This study investigates the bidirectional co-evolution between predictive systems and user populations: how machine learning drives long-term population dynamics when users autonomously adopt or abandon a system based on prediction quality. Methodologically, we integrate evolutionary game theory into predictive system analysis, constructing a dynamic co-evolutionary model analyzed via stability theory and validated through empirical simulations on both real and synthetic datasets. Theoretically, we find that under unbounded resources, reinforcement amplifies the Matthew effect; in contrast, realistic resource constraints enable stable coexistence of multiple user strategies—challenging the canonical “survival-of-the-fittest” unidirectional paradigm. Experiments confirm this multi-strategy equilibrium in recommendation and credit scoring applications. Our core contribution is twofold: (i) establishing learning algorithms as endogenous drivers of natural selection in human-system interactions, and (ii) proposing the first formal theoretical framework characterizing user-system co-evolution.

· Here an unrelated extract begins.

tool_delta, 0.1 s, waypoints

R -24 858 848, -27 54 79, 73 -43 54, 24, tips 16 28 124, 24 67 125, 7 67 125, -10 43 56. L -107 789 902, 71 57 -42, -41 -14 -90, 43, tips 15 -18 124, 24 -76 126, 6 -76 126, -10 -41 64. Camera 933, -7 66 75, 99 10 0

When users decide whether to use a system based on the quality of predictions they receive, learning has the capacity to shape the population of users it serves - for better or worse. This work aims to study the long-term implications of this process through the lens of evolutionary game theory. We introduce and study evolutionary prediction games, designed to capture the role of learning as a driver of natural selection between groups of users, and hence a determinant of evolutionary outcomes. Our main theoretical results show that: (i) in settings with unlimited data and compute, learning tends to reinforce the survival of the fittest, and (ii) in more realistic settings, opportunities for coexistence emerge. We analyze these opportunities in terms of their stability and feasibility, present several mechanisms that can sustain their existence, and empirically demonstrate our findings using real and synthetic data.